Ursprünglich war Ihr Haus eine Begegnungsstätte im Dornbusch. Inzwischen ist sie zu einer landesweit agierenden Bildungseinrichtung geworden.

MENDEL: Wir sind tatsächlich zu einer hessischen Einrichtung geworden. Vor sechseinhalb Jahren hatten wir vier Mitarbeiter, Ende 2017 werden es etwa 30 sein. Über 70 Prozent unserer Angebote finden gar nicht in Frankfurt statt, auch wenn das unser Hauptstandort ist und bleibt. Am 1. Juli eröffnen wir in Kassel eine Zweigstelle, also eine zweite Bildungsstätte.

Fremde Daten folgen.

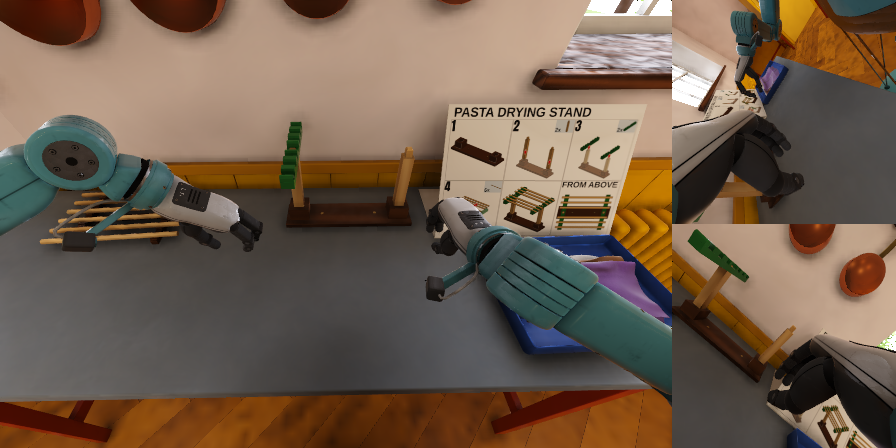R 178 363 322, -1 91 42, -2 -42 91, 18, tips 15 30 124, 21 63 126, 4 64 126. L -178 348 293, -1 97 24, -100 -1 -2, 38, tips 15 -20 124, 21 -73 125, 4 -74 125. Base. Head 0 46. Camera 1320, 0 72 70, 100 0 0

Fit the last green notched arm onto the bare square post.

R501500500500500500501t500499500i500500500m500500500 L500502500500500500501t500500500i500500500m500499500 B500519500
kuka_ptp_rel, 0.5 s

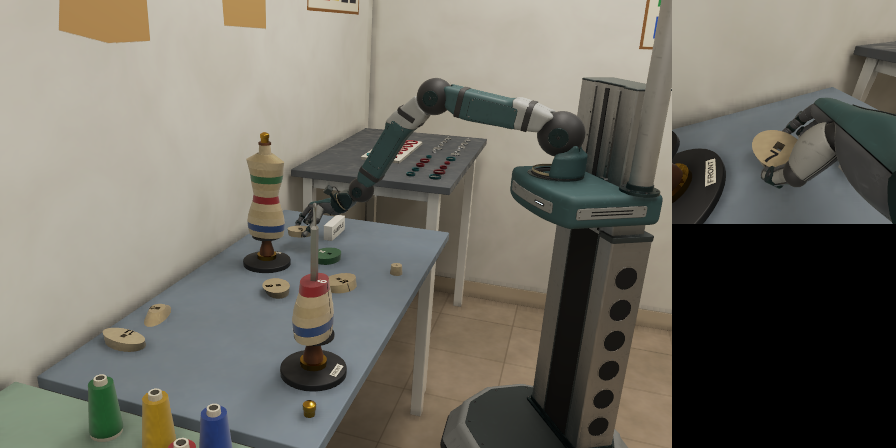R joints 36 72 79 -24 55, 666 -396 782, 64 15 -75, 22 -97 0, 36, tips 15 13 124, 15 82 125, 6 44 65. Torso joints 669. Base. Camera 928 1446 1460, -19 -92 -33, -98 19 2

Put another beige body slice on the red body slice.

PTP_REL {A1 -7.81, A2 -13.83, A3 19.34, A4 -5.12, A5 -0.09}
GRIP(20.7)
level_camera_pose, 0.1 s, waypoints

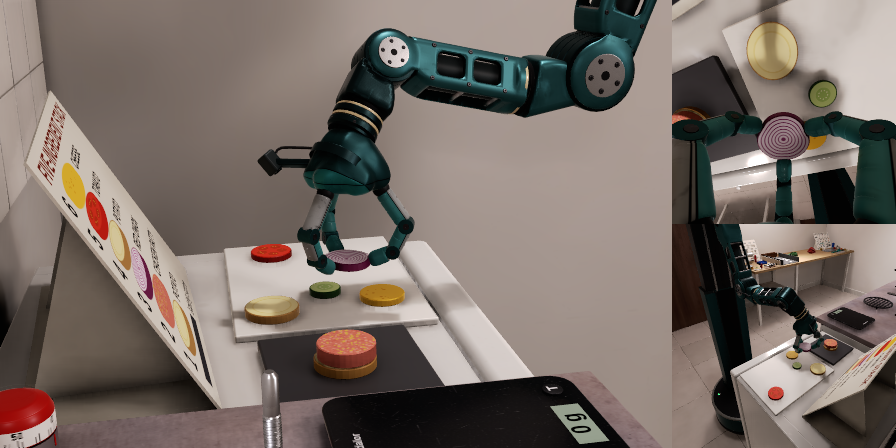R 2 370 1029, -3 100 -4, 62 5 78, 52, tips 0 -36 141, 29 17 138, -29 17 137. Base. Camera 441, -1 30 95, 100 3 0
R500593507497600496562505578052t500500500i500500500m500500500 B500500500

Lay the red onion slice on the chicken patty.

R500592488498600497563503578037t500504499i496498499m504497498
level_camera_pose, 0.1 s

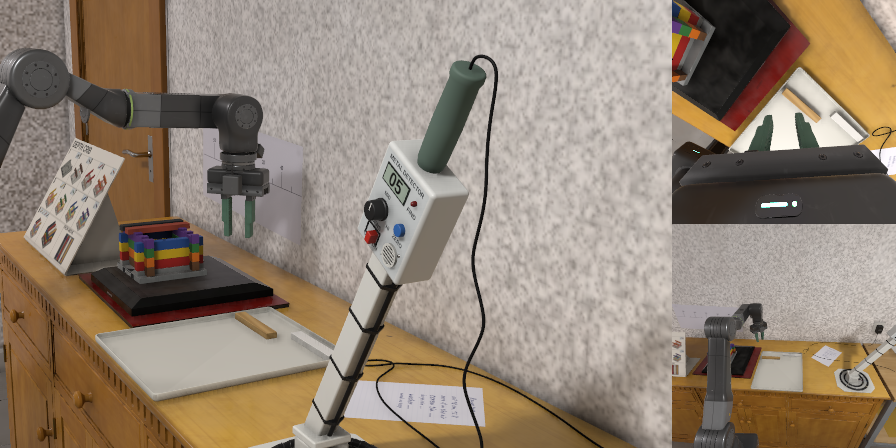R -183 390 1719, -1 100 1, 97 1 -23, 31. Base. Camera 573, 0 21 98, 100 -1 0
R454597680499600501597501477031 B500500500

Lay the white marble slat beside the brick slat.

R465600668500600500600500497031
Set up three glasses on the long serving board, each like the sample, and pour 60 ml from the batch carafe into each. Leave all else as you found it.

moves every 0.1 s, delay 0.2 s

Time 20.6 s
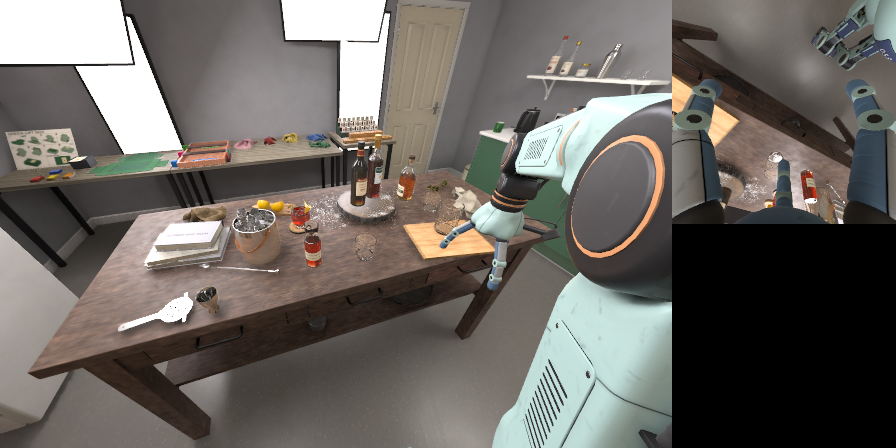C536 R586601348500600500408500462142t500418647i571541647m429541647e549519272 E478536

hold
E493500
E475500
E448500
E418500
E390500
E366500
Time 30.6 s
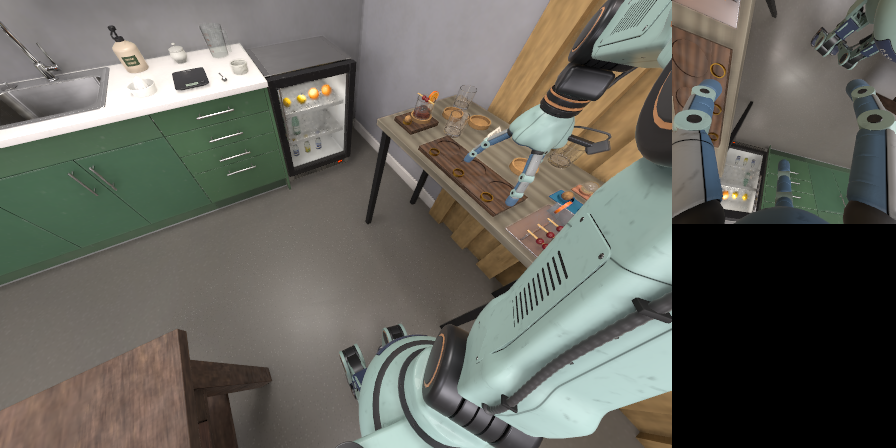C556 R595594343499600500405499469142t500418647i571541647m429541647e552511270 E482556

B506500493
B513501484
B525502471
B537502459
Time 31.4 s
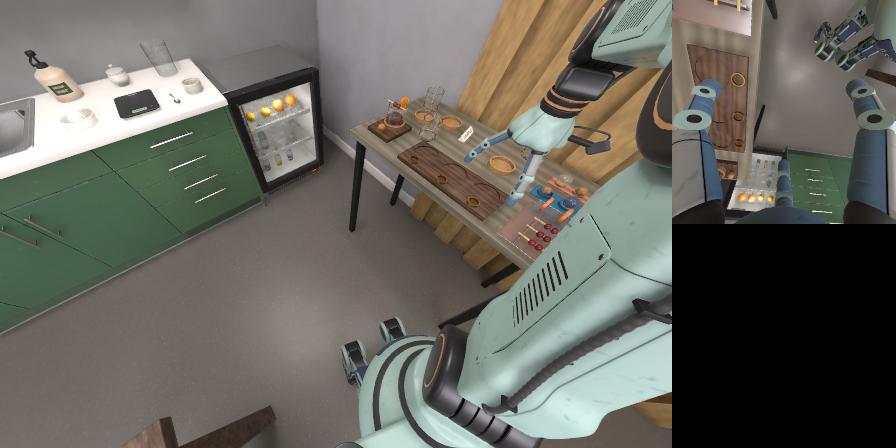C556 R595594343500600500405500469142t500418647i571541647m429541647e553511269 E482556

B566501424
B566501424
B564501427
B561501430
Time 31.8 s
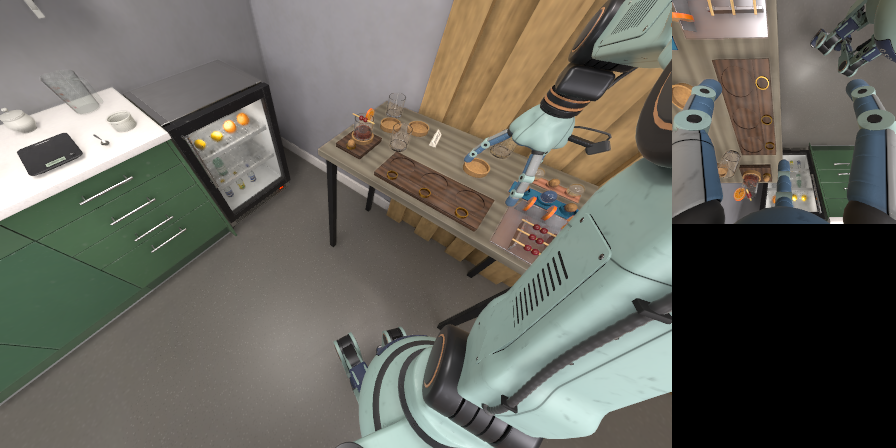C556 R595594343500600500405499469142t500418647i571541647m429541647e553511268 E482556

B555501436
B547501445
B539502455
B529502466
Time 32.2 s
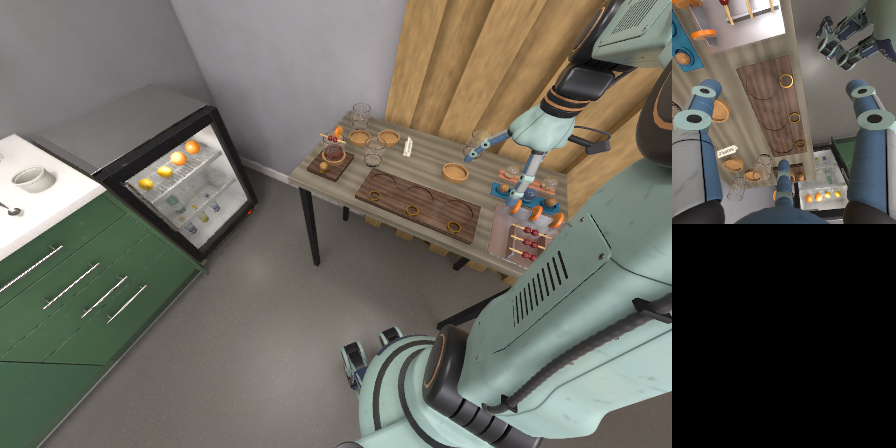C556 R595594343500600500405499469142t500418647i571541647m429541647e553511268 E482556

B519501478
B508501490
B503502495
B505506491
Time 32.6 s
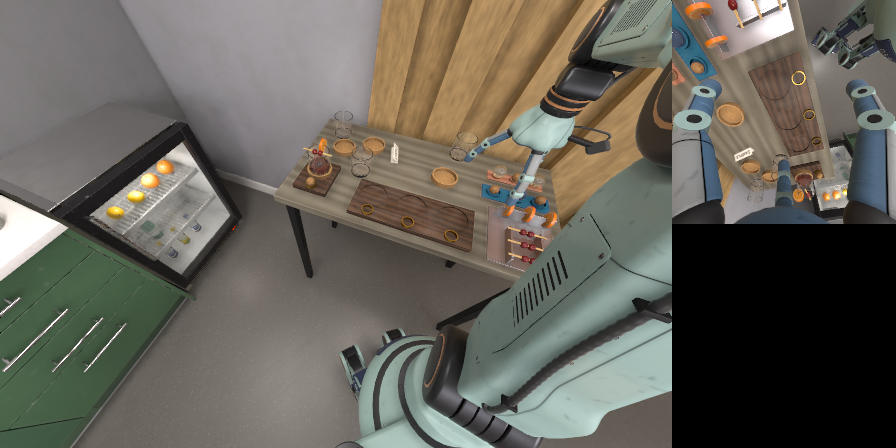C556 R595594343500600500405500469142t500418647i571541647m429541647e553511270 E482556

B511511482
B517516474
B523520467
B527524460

Finanziell werden Sie von Stadt und Land getragen?

MENDEL: Nur etwa zehn Prozent unseres Etats von jährlich 2 Millionen Euro kommen von der Stadt. Der Rest sind Landes- und Bundesmittel sowie Stiftungsgelder und Spenden.

Sind Sie die treibende Kraft hinter diesem Wachstum?

MENDEL: Seit ich hier bin, verfolgen wir eine komplett neue Strategie. Wir sind aus einer Stadtteilinitiative gewachsen, inzwischen sind wir ein Kompetenzzentrum. Mein Ziel ist es, das Know-how, das hier existiert und auch die Begeisterung in die Breite zu verteilen. Das ist heute ganz wichtig für die Gesellschaft.